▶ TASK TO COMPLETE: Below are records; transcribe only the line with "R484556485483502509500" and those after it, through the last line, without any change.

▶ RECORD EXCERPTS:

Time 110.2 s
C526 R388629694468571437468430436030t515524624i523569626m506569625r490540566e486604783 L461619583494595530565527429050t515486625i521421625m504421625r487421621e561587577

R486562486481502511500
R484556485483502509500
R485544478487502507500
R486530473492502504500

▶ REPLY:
R484556485483502509500
R485544478487502507500
R486530473492502504500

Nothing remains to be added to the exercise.